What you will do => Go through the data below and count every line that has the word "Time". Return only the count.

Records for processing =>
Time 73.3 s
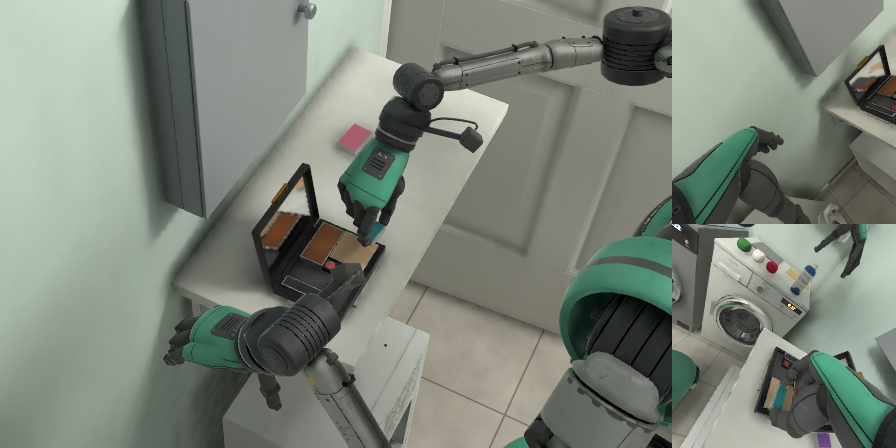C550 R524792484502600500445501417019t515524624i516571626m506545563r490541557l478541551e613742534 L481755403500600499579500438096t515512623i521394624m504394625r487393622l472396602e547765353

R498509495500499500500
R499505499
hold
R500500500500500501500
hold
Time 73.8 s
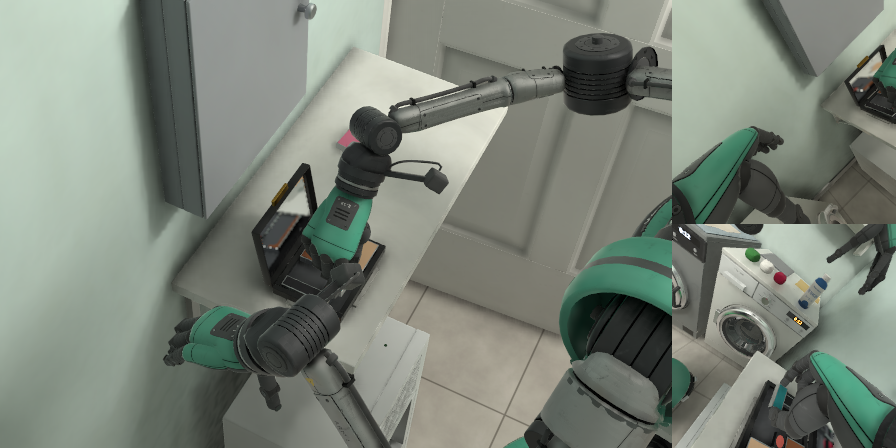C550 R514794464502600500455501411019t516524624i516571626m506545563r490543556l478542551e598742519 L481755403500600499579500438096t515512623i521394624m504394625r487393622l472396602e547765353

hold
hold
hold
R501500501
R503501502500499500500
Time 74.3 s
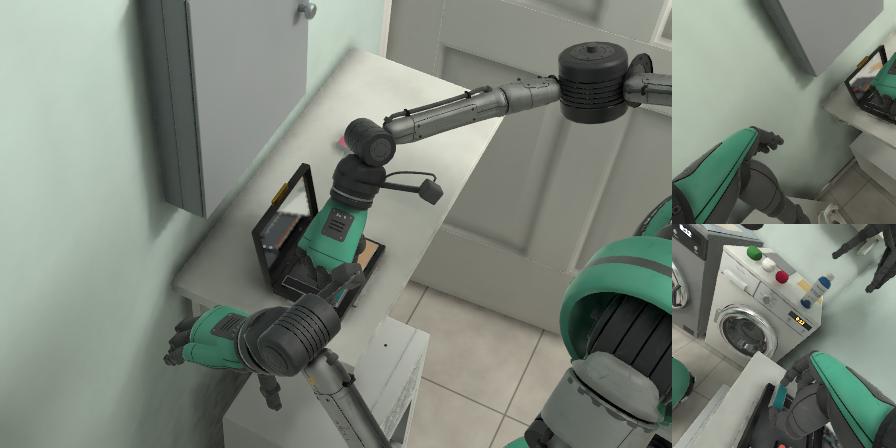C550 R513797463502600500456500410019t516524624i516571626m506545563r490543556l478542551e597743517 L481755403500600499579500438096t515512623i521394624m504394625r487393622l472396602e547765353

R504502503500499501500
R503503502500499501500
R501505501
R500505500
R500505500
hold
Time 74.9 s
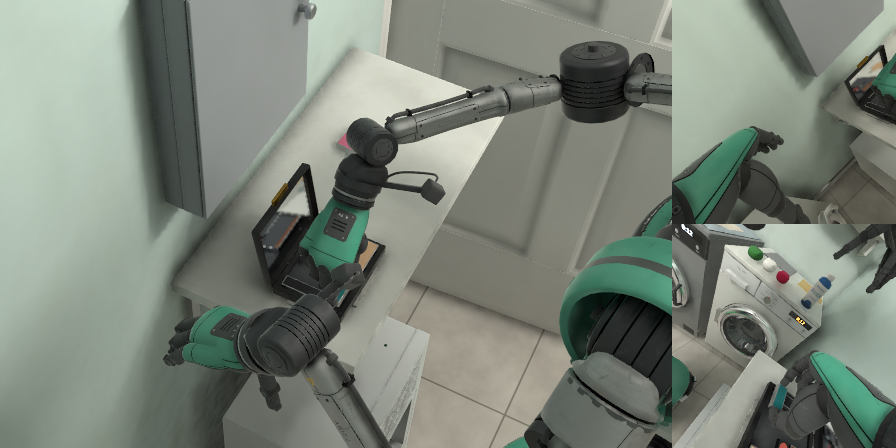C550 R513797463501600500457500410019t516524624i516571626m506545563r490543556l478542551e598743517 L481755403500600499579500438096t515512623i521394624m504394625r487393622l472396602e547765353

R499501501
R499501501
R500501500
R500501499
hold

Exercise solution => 4